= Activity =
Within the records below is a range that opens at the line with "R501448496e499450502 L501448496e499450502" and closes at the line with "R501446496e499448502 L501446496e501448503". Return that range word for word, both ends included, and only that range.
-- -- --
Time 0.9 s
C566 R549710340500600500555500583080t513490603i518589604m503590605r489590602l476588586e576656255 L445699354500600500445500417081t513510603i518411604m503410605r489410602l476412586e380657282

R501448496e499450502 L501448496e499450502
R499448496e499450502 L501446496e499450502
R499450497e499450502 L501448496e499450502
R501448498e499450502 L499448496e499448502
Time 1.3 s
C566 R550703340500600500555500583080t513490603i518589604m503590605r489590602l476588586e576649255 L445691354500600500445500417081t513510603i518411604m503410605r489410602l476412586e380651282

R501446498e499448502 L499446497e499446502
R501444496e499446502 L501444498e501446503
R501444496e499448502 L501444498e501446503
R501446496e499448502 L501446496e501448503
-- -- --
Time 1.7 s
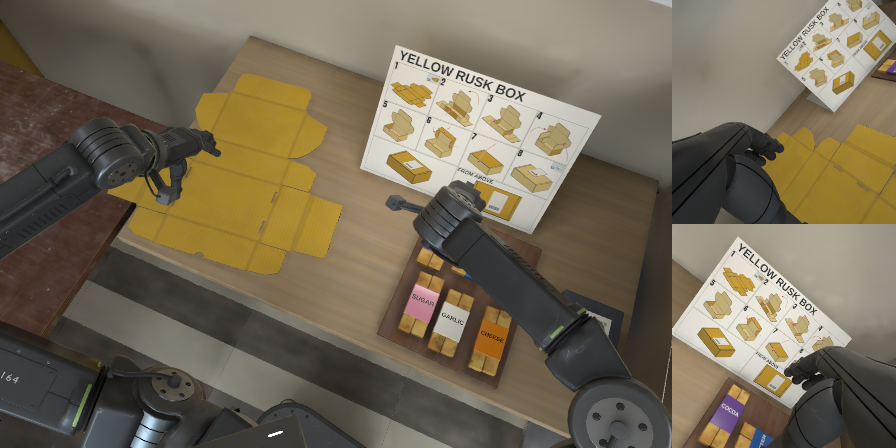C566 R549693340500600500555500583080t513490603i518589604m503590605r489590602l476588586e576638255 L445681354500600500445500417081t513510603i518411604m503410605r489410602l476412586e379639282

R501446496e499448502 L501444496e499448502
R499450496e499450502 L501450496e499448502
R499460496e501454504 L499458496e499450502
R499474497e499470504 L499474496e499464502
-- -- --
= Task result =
R501448496e499450502 L501448496e499450502
R499448496e499450502 L501446496e499450502
R499450497e499450502 L501448496e499450502
R501448498e499450502 L499448496e499448502
Time 1.3 s
C566 R550703340500600500555500583080t513490603i518589604m503590605r489590602l476588586e576649255 L445691354500600500445500417081t513510603i518411604m503410605r489410602l476412586e380651282

R501446498e499448502 L499446497e499446502
R501444496e499446502 L501444498e501446503
R501444496e499448502 L501444498e501446503
R501446496e499448502 L501446496e501448503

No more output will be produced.